ByNeighbor selects the cells that are surrounded at least by minNeighborCount neighbors with a value of neighborValue. If diagonals is true, then diagonals are also checked.

func (Selection) ByPercentage

func (selection Selection) ByPercentage(percentage float32) Selection

ByPercentage selects the provided percentage of the cells curently in the Selection.

func (Selection) ByRune

func (selection Selection) ByRune(value rune) Selection

ByRune filters the Selection down to the cells that have the character (rune) provided.

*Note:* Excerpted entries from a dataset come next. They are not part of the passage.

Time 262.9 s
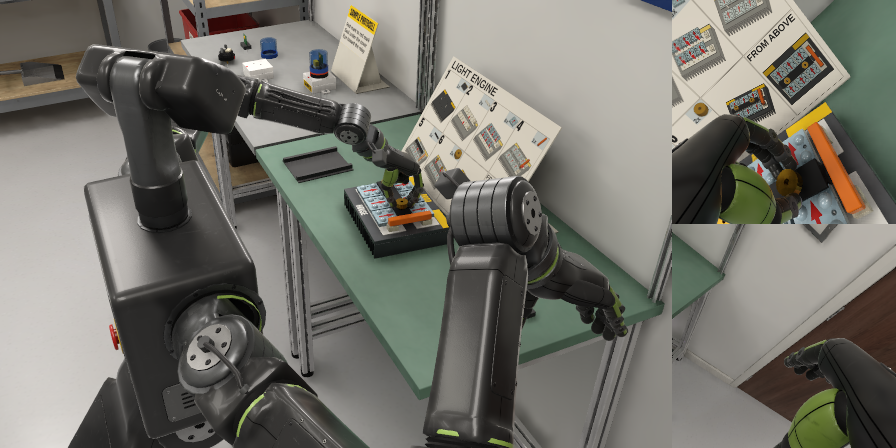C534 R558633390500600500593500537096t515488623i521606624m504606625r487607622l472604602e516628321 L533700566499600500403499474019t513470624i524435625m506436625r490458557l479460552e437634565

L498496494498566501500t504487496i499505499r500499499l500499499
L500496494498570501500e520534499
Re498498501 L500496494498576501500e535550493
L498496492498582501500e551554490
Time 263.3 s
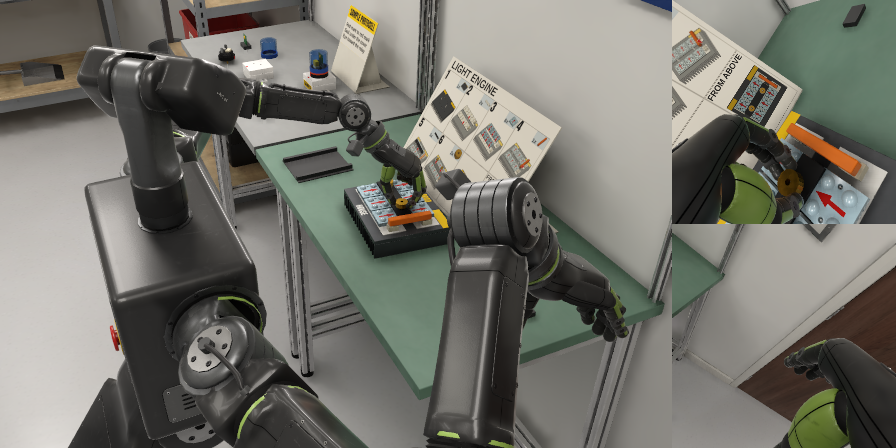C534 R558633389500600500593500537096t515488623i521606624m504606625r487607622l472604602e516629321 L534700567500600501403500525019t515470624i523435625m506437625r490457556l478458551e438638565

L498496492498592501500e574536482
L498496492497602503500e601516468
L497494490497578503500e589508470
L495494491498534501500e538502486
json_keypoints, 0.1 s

func (*Selection) Contains

func (selection *Selection) Contains(x, y int) bool

Contains returns a boolean indicating if the specified cell is in the list of cells contained in the selection.

func (Selection) Degrade

func (selection Selection) Degrade(char rune) Selection

Degrade applies a formula that randomly sets the cells in the selection to the provided char rune if their neighbors have that same rune value. The more neighbors that have the rune value, the more likely the selected cell will be set to it as well.

func (Selection) Expand

func (selection Selection) Expand(distance int, diagonal bool) Selection

Expand expands the selection outwards by the distance value provided. Diagonal indicates if the expansion should happen diagonally as well, or just on the cardinal 4 directions.

func (Selection) Fill

func (selection Selection) Fill(char rune) Selection

Fill fills the cells in the Selection with the rune provided.

func (Selection) Invert

func (selection Selection) Invert() Selection

Invert inverts the selection (selects all non-selected cells from the Selection's source Room).

func (Selection) RemoveSelection

func (selection Selection) RemoveSelection(other Selection) Selection

RemoveSelection removes the cells in the other Selection from the current one if they are already in it.

func (Selection) Shrink

func (selection Selection) Shrink(diagonal bool) Selection

Shrink shrinks the selection by one.